Former Australian workhouse for female convicts

The Ross Female Factory, a former Australian workhouse for female convicts in the penal colony of Van Diemen's Land, is located in the village of Ross, in the midlands region of Tasmania. The site was operational between 1848 and 1854.

Collectively, Australia’s convict sites represent an exceptional example of the forced migration of convicts and an extraordinary example of global developments associated with punishment and reform. Representing the female experience, the Ross Female Factory demonstrates how penal transportation was used to expand Britain's spheres of influence, as well as to punish and reform female convicts.

The overseer's cottage is open to public who can get a glimpse of the history of the convict site, which has been kept on display. The archaeological excavations of the site have revealed that the factory was divided into three sections - the Crime Class, the demoted Solitary Cells, and the promoted Hiring Class. These were considered the three stages of reform during the incarceration of the female convicts.

==History==
The Ross Female Factory opened in March 1848 and closed in November 1854. Transportation to Van Diemen's Land had ceased in 1853. The site served as a factory as well as a hiring depot, an overnight station for female convicts travelling between settlements, a lying-in hospital and a nursery.
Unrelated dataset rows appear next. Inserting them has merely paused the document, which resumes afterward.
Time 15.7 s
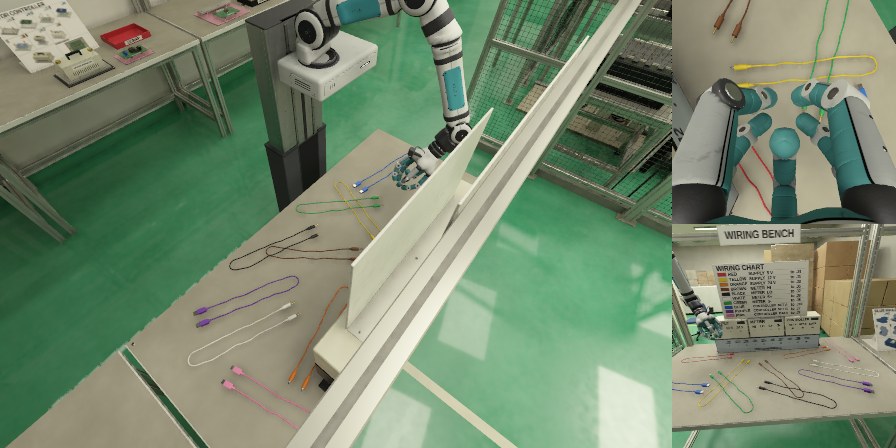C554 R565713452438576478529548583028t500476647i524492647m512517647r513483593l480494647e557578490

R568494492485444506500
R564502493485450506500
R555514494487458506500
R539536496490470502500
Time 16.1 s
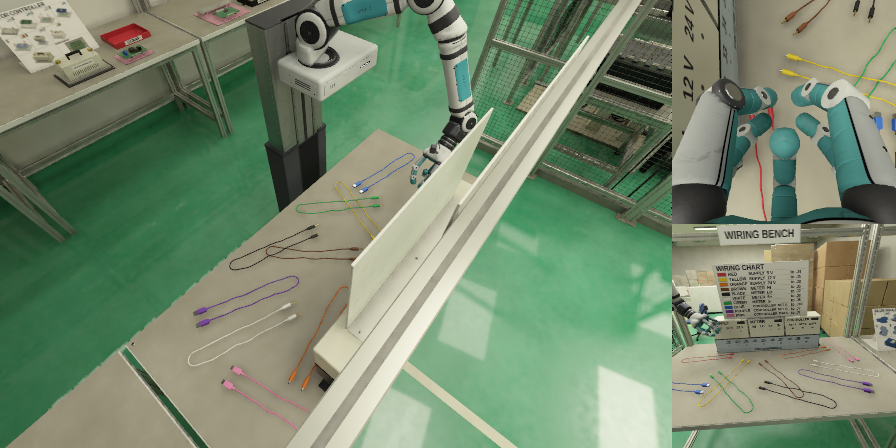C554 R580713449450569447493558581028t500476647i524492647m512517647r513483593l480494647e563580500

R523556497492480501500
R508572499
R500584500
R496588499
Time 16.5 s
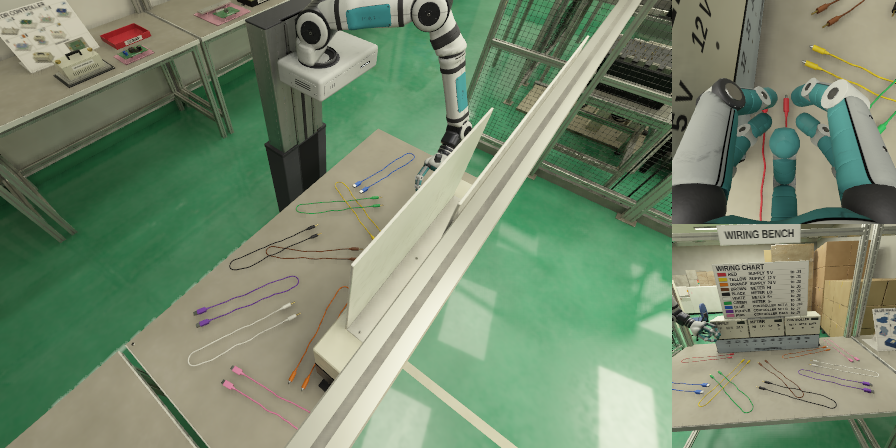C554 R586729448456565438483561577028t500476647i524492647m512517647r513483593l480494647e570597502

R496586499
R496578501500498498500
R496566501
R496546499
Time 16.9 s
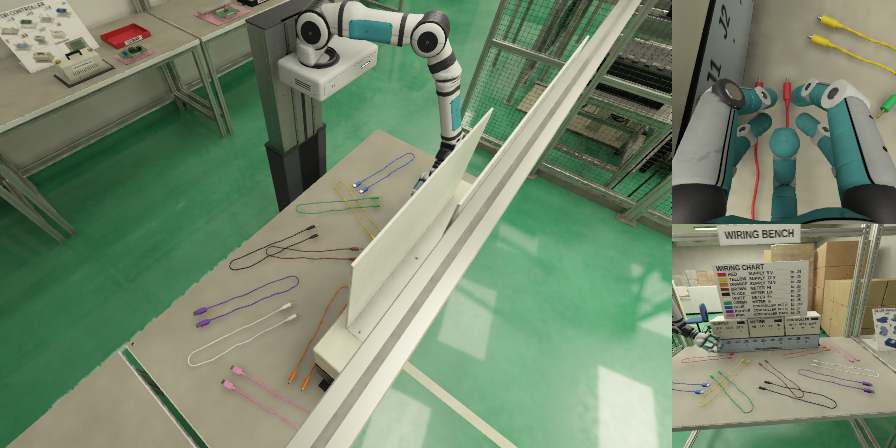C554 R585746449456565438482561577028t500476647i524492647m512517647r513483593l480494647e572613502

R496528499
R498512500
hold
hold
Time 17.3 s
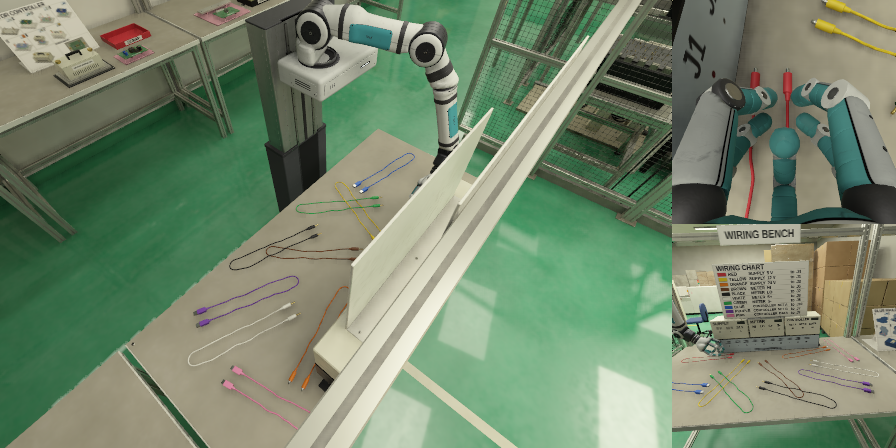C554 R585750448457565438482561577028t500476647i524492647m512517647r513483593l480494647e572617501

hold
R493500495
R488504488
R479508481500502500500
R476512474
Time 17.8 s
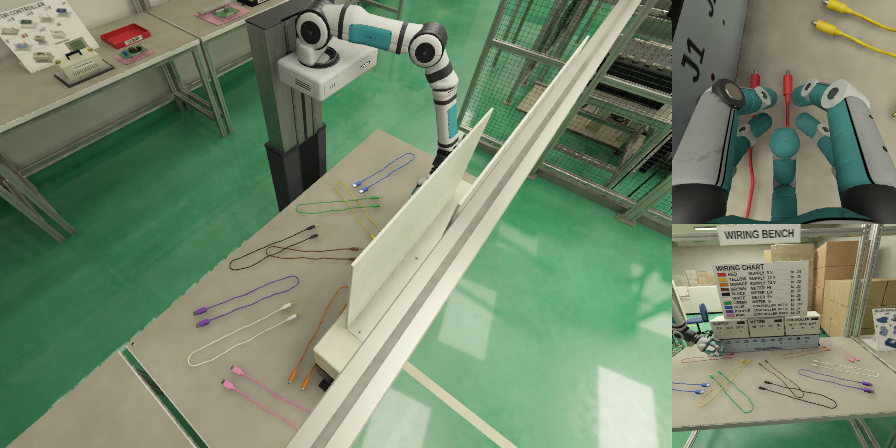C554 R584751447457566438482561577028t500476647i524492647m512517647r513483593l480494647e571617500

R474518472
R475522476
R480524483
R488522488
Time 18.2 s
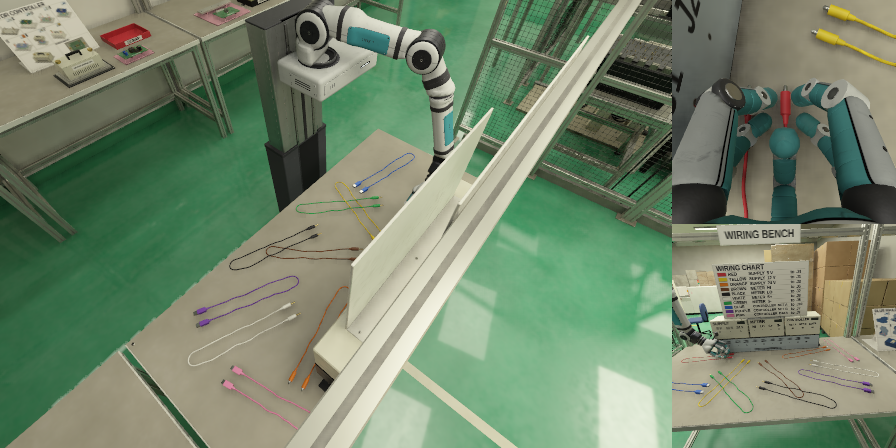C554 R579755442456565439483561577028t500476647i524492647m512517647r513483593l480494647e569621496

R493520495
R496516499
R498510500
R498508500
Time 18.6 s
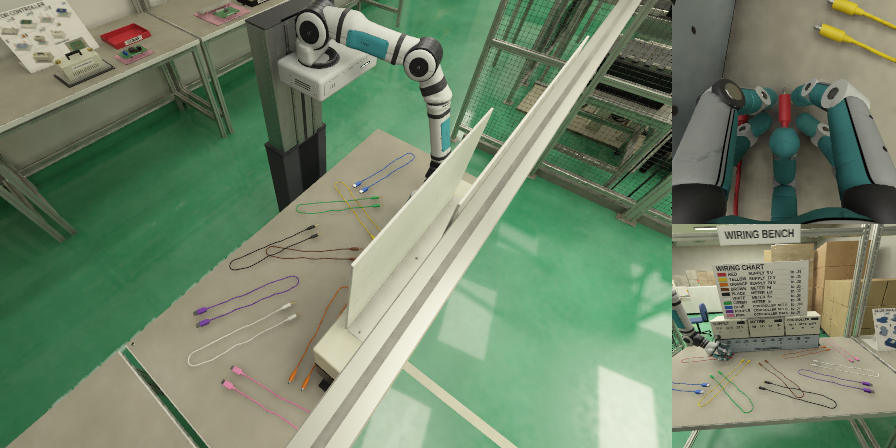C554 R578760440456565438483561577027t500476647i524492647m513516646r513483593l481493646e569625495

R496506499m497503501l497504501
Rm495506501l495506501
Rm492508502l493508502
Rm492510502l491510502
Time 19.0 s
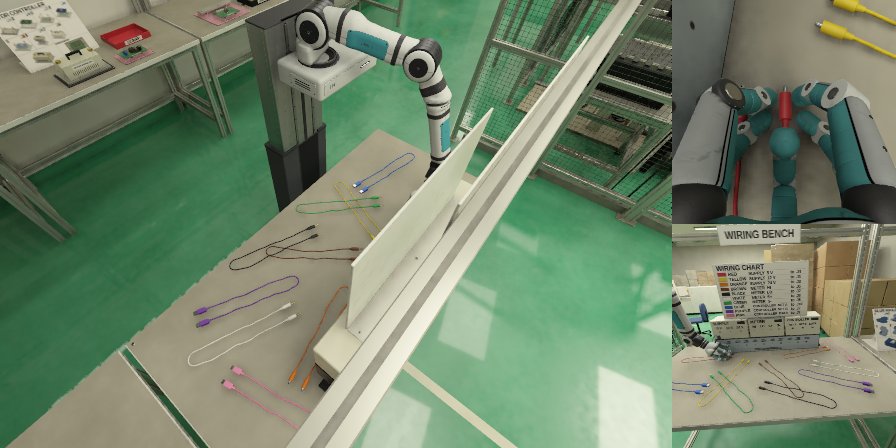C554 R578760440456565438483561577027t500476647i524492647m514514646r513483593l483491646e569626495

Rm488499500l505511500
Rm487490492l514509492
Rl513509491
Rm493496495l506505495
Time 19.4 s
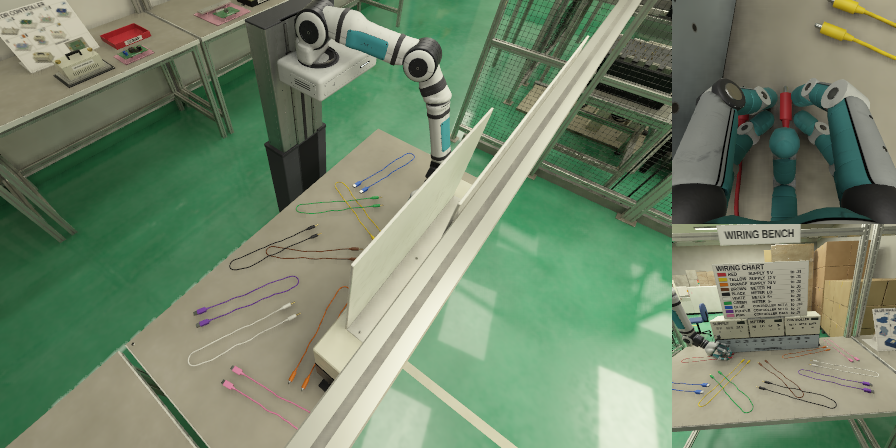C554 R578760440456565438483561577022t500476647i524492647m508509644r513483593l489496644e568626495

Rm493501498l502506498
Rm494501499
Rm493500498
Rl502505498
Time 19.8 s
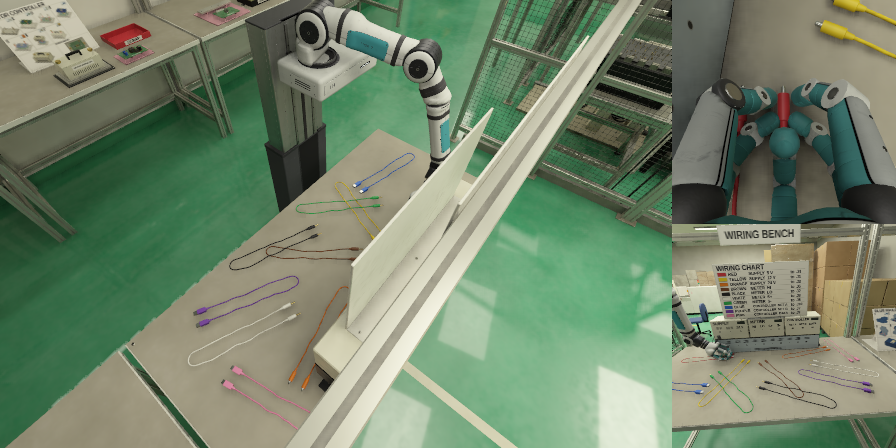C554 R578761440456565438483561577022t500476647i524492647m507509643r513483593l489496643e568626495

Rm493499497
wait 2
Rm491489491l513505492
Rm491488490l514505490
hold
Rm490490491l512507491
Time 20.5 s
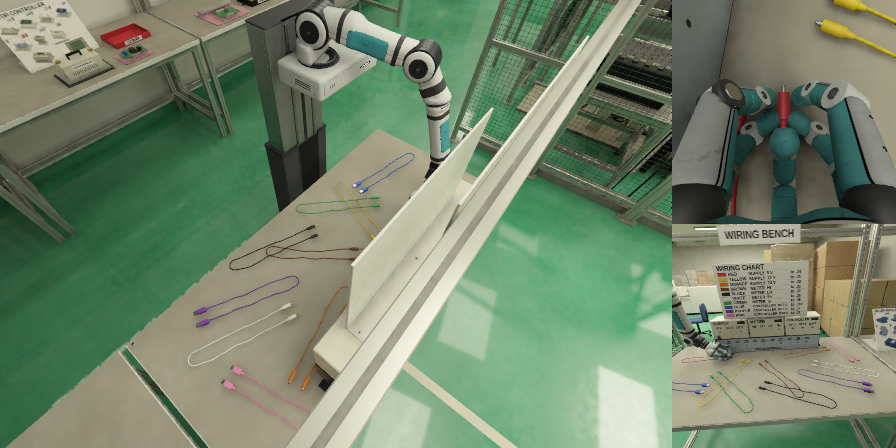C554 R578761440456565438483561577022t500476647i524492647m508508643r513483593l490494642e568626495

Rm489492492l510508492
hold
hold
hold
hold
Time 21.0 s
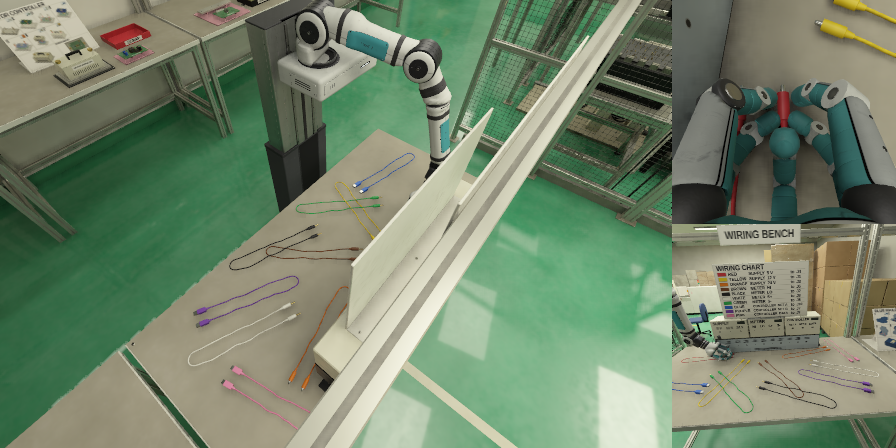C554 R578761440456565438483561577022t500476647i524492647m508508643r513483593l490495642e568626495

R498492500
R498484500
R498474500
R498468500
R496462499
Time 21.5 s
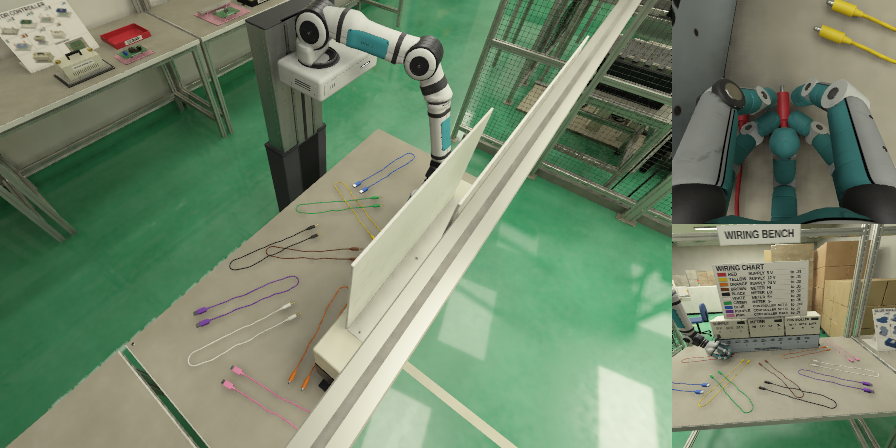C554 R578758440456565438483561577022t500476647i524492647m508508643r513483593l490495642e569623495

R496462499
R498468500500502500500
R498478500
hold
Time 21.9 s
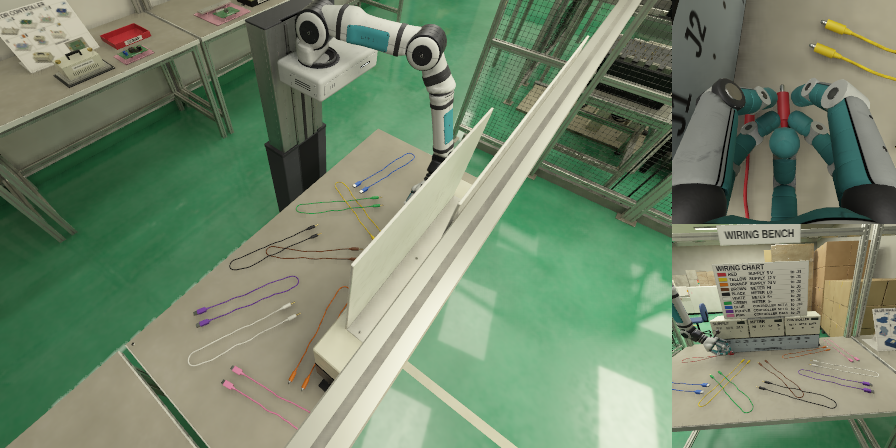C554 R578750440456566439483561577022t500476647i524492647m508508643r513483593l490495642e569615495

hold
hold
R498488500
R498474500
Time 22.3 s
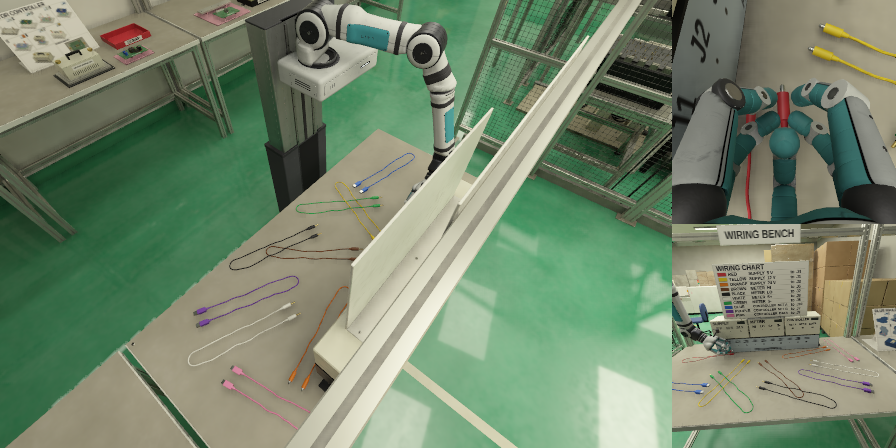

Female convicts were hired for many different reasons from the factory as probation passholders to local settlers, mainly to work as domestic servants. They could be sent back to the factory for punishment if they were charged with an offence by their master or mistress.

The first Superintendent to be appointed was Dr William J Irvine; he also acted as the Medical Officer at the Factory. His wife Ann was appointed as Matron.

The Police Department took over use of the buildings after the female factory closed in 1854. The chapel was used by the Roman Catholic Church.

Several archaeological digs have been conducted at Ross Female Factory, under the supervision of Eleanor Casella since 1995.

Hundreds of female convicts passed through the Ross Female Factory during its six and half years of operation. Some of their stories appear in Convict Lives at the Ross Female Factory.